That means that inevitably to get a true picture you have to wait. Our intention is to publish in July the first substantive statistically validated early performance data about the Work Programme, which is about as quick as we can do it, because that will enable us to track the first people who joined last summer and what has happened to them nine months later. Our prime providers have said they will publish in April a further update of the kind they published a few weeks ago showing what has happened in terms of job entries for last summer.
Q39 Stephen Lloyd: Published to you?
Chris Grayling: No-generally. There will be a second update in April. The first update was published about six weeks ago. It showed that, depending on which prime contractor it was, between 18% and 23% of people who started the Work Programme in the early days of last summer had entered jobs. What we do not know is whether they have completed the six-month job outcomes, whether they have dropped out of work and so forth. That was just a raw indicator. Both they and we thought it was about on track with where we would have hoped to be at that point. We will get a further update in April, and we will do our first statistical publication in the summer and a more detailed statistical publication in the autumn. Believe me: as soon as we can, we will get statistically validated evidence out there.
There have been a couple of occasions-this is one reason the rules are tight-when subcontractors have gone to the media and published data themselves. That gets us into all kinds of issues with the statistics authority, because it is the raw release of unrepresentative data about the programme as a whole, and that is what you cannot do. Believe me, we are absolutely not trying to hold back; I want transparency and hold providers’ feet to the fire, but we have to do it in a way that statistically passes muster. If we do not do that, we get into trouble in a variety of different ways.
Q40 Debbie Abrahams: I am sure the Minister did not mean to be partisan in his remarks. I just wonder why it has taken so long to publish your intentions about what data would be made available. I absolutely understand, as a former director of research, the points you make about ensuring the data you publish are valid, but why couldn’t you have done this earlier?

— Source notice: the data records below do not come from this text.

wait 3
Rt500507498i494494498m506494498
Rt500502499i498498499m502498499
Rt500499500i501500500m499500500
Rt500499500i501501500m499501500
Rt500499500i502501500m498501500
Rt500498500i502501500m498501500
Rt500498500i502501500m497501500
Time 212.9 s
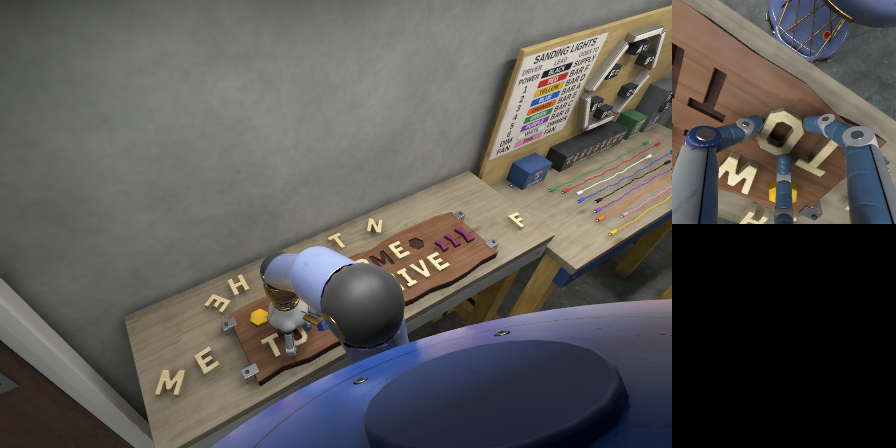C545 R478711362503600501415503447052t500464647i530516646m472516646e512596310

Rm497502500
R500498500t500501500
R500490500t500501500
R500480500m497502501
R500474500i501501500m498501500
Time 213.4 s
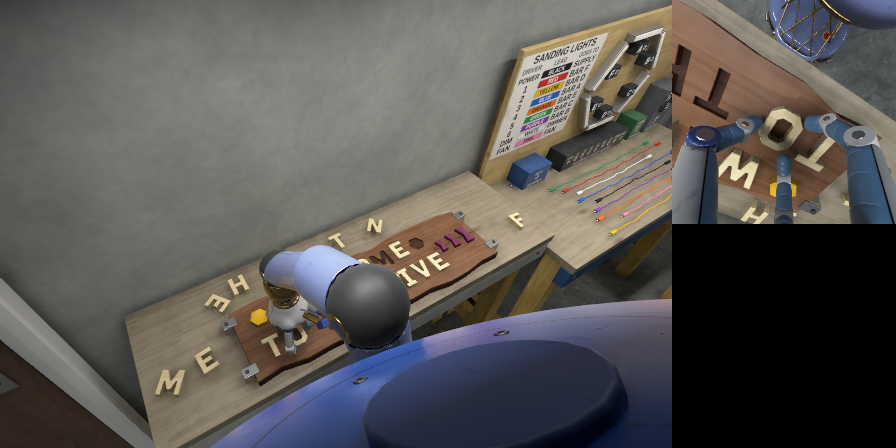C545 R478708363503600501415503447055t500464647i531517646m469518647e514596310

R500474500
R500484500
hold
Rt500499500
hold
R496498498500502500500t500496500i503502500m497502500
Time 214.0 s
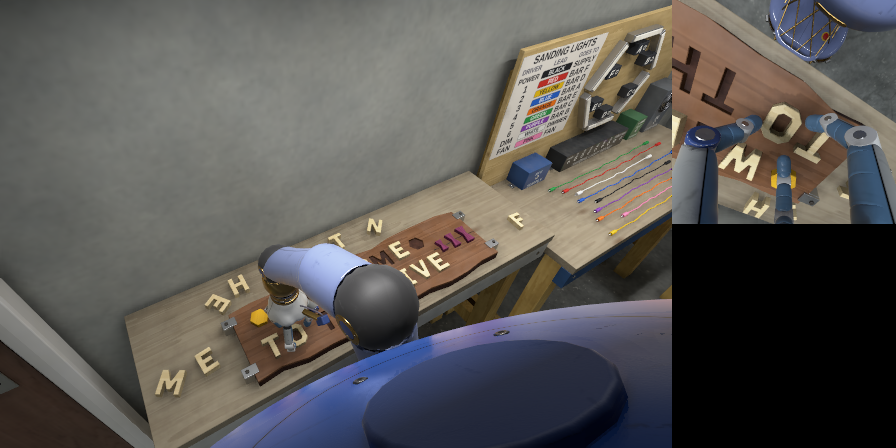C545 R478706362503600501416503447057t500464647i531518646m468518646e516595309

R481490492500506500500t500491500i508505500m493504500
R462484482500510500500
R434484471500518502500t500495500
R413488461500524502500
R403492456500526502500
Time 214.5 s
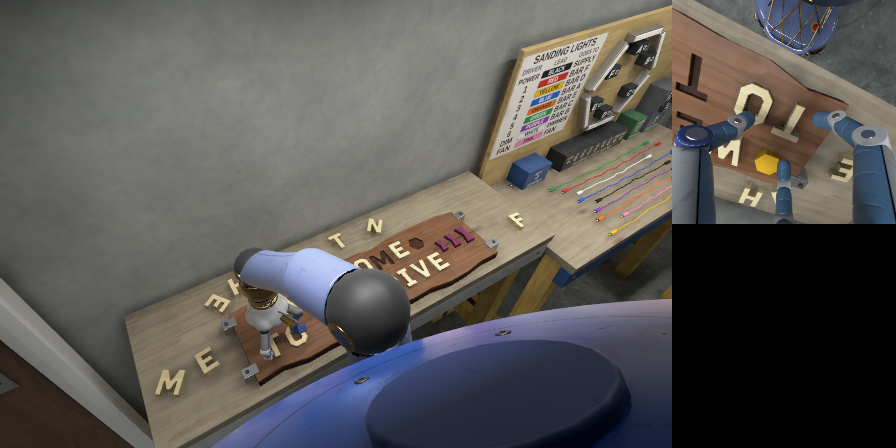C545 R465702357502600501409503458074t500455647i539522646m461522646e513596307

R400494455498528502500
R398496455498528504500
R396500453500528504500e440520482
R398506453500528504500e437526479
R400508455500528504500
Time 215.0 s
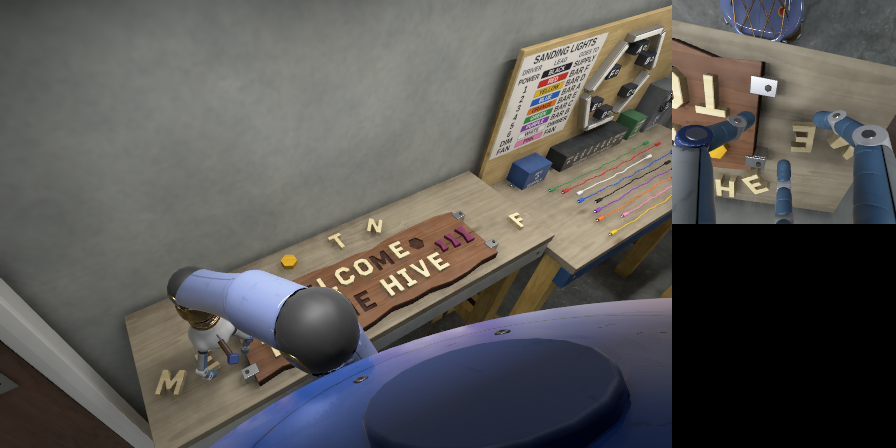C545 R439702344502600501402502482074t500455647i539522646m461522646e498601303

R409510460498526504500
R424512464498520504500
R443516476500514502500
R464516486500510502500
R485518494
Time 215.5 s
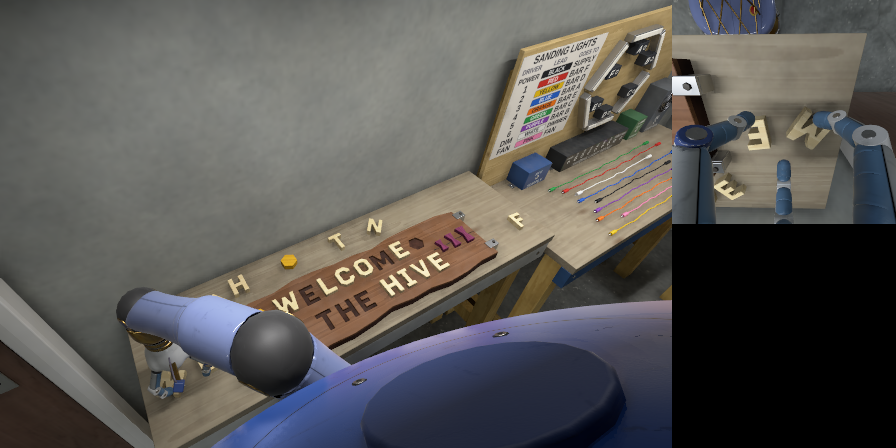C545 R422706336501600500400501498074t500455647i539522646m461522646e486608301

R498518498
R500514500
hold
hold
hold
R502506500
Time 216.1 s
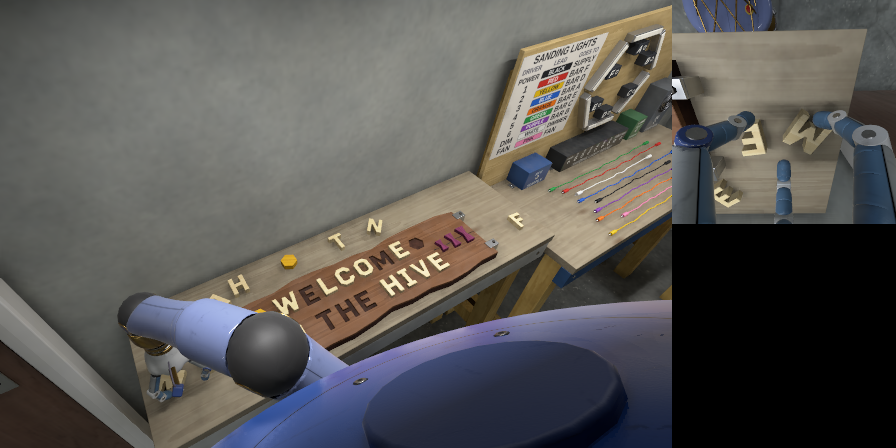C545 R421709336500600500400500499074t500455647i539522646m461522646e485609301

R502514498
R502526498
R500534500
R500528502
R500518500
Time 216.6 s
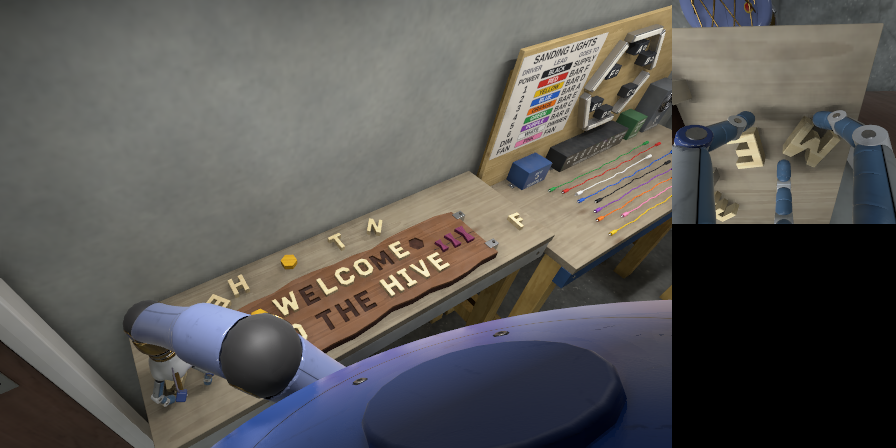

Chris Grayling: I apologise if I appear to be partisan. It is simply that Stephen Timms attacked me last week twice: once for not publishing data about the Work Programme; and, secondly, for misusing statistics. You cannot have it both ways. We set out very carefully from the start what the timetable would be, and that it would not be until this autumn that we would be able to publish statistically valid data that gave a true picture of Work Programme performance and gave us the mechanisms to start to manage the market and so forth. We always said that we would publish figures for the numbers entering the Work Programme, as we did in February. We continue to publish that on a quarterly basis.
As to the other elements, we have done our best to accelerate that in response to a lot of people asking us to give more information. What we publish in July will be only a statistical snapshot. The statisticians will probably still be saying it is okay up to a point, and the data coming through in terms of job entry does not reflect the performance of the Work Programme itself, which is about employment sustainment, not just job entry. We are doing our best to give as much information as possible without creating something that is totally misleading.
Debbie Abrahams: I am sure you can always publish confidence intervals. I will wait for the other questions about evaluation.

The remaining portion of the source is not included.